A platform instead of a cable

The proposed hub is intended as a redeployable offshore power station. Rather than relying on shore-based electricity, it would generate renewable power directly near subsea systems or remote installations.

That could be particularly relevant for carbon capture and storage, offshore monitoring and subsea tie-back projects. In these cases, the infrastructure required to deliver power can become a significant contributor to the project's overall cost and complexity.

SolarDuck believes its platform could reduce the need for long cable connections, vessel movements and diesel-powered generation. That would not only cut emissions but could also improve the business case for offshore projects that are currently difficult or expensive to develop.

“As offshore energy activity moves further from shore, the need for reliable in-field power is becoming increasingly important,” SolarDuck says. “The Offshore Floating Power & Utility Hub is designed to offer an alternative: a redeployable offshore platform that generates renewable power where it is needed.”

Built on North Sea experience

Steady Seas builds on SolarDuck’s earlier Merganser project, a floating solar demonstrator in the Dutch North Sea. The new programme will use data and lessons from that project to develop a platform specifically designed for single-platform offshore applications.

SolarDuck leads the system design and integration. MARIN will study the platform’s hydrodynamic behaviour through simulations and basin tests. The research will examine mooring, motion, structural loads, wave response and the interaction between the floating hub and subsea infrastructure.

“Steady Seas allows us to take the lessons learned from building and testing Merganser in the North Sea and apply them to a design tailored for single-platform offshore applications,” says Don Hoogendoorn, CTO of SolarDuck. “The technical challenges of powering assets far offshore are significant, from mooring and motion behaviour to integration with subsea infrastructure. This programme gives us the means to engineer and validate robust answers before the solution is deployed at sea.”

For MARIN, the project underlines that offshore floating solar needs to be treated as a serious maritime system, not simply as solar panels at sea. “Within Steady Seas, MARIN will investigate the impact of the topology on behaviour and hydrodynamic coefficients,” says William Otto of MARIN. “It will also assess the impact of extreme wave conditions on structural loading, including wave build-up beneath the platform.”

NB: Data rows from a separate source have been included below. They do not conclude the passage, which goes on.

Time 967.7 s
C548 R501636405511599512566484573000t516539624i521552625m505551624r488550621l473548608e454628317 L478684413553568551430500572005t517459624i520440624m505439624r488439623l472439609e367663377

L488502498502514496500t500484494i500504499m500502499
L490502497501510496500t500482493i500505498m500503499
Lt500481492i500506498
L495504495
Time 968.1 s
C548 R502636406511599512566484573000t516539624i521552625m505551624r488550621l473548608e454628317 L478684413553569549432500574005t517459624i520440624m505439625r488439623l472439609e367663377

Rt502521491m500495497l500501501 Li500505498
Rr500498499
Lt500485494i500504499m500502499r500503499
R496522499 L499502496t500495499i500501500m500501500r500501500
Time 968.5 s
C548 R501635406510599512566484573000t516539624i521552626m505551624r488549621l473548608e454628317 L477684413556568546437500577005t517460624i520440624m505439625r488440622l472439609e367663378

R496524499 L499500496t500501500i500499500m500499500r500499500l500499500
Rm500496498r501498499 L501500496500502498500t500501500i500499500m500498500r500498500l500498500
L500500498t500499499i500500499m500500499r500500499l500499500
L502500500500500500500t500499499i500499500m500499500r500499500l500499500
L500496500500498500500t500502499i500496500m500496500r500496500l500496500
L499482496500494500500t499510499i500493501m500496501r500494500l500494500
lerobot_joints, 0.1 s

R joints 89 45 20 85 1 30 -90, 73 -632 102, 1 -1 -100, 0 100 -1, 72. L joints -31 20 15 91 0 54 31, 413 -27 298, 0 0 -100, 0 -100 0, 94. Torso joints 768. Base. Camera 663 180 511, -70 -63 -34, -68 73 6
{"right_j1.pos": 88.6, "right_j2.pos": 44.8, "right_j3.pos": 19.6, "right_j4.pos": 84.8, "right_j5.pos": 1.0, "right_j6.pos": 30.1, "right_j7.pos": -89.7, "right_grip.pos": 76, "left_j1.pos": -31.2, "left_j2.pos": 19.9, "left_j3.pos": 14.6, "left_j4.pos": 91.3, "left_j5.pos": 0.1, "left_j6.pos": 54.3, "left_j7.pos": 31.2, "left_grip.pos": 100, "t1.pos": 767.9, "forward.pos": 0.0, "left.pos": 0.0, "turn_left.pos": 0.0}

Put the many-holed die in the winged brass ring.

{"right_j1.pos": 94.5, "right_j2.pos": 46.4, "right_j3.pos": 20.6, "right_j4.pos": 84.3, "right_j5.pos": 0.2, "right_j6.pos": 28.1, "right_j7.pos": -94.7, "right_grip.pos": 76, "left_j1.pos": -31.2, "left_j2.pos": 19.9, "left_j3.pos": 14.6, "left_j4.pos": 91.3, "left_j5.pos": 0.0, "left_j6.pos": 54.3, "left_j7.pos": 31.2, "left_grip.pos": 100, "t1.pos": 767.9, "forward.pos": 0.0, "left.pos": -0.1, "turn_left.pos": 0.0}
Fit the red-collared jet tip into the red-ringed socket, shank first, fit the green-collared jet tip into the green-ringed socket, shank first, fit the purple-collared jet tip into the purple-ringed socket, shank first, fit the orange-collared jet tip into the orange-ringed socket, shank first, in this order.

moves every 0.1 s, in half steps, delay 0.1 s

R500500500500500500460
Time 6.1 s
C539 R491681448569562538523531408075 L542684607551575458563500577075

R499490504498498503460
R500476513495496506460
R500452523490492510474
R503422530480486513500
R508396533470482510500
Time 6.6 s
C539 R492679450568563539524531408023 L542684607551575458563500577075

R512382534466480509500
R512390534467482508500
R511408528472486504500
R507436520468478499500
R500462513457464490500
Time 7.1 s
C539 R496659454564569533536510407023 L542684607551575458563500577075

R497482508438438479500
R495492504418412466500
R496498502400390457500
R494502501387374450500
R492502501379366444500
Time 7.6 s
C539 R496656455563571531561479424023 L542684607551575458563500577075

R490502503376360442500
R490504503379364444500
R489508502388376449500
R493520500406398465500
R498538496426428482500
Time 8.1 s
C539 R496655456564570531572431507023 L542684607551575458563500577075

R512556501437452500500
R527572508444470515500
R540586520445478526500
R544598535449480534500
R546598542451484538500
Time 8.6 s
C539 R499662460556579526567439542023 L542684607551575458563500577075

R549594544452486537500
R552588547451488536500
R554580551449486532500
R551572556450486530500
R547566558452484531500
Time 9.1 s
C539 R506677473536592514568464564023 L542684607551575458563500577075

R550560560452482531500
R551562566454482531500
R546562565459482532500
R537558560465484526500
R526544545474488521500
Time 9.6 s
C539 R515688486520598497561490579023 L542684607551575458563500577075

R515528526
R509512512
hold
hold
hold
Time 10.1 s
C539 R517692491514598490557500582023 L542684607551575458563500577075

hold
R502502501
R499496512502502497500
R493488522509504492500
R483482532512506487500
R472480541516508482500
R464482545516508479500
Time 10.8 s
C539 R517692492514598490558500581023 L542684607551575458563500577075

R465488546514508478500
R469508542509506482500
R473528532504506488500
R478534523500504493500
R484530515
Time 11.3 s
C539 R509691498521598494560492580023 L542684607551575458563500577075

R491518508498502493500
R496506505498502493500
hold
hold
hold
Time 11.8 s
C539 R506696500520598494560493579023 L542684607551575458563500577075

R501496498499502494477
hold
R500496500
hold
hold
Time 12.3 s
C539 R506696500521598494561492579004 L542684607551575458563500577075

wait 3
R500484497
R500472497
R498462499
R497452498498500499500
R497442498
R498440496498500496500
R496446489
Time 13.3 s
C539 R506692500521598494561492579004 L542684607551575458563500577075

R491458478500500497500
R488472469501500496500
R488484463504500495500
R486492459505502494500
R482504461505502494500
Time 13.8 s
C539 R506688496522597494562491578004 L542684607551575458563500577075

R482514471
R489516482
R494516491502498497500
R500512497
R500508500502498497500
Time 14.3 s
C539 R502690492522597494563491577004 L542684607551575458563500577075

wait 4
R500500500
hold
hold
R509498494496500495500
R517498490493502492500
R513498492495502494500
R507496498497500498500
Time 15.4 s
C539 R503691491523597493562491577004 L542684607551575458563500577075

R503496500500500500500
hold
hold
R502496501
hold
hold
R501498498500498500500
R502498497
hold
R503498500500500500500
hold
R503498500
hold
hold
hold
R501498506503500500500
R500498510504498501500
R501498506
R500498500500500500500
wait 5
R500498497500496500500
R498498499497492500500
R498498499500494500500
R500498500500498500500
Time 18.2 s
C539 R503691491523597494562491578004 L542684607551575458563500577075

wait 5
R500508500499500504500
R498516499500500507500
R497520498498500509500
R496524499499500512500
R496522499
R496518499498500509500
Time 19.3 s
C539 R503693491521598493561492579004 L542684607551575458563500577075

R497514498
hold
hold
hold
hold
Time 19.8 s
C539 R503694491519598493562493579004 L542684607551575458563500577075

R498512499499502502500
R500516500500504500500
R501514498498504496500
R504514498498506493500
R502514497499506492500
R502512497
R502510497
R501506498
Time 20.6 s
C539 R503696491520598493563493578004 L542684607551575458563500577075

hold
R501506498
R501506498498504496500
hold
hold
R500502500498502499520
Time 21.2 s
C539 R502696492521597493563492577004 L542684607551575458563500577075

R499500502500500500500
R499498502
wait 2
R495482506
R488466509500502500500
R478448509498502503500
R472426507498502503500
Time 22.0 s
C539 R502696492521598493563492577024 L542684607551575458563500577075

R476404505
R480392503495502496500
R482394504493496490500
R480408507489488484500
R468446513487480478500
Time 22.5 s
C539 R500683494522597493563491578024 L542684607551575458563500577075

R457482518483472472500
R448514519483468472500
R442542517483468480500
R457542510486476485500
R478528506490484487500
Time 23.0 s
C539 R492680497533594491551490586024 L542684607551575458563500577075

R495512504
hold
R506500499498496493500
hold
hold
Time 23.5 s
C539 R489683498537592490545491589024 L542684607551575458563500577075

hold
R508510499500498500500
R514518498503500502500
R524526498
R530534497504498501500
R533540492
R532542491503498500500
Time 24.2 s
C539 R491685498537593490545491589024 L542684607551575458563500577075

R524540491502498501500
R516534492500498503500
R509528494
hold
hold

Towards real offshore deployment

The subsidy covers the research and validation phase. SolarDuck’s next ambition is to bring the concept into real offshore operations through Joint Industry Projects with industry partners. Those demonstrations will have to prove that the platform can reliably generate power, support communications and help control remote assets in demanding offshore conditions.

That is the larger promise behind Steady Seas. The offshore economy is moving further from land, while its systems are becoming more connected and electricity-dependent. SolarDuck and MARIN are working on the possibility that, instead of extending another cable to shore, some of that infrastructure can be powered from a floating hub above the waves.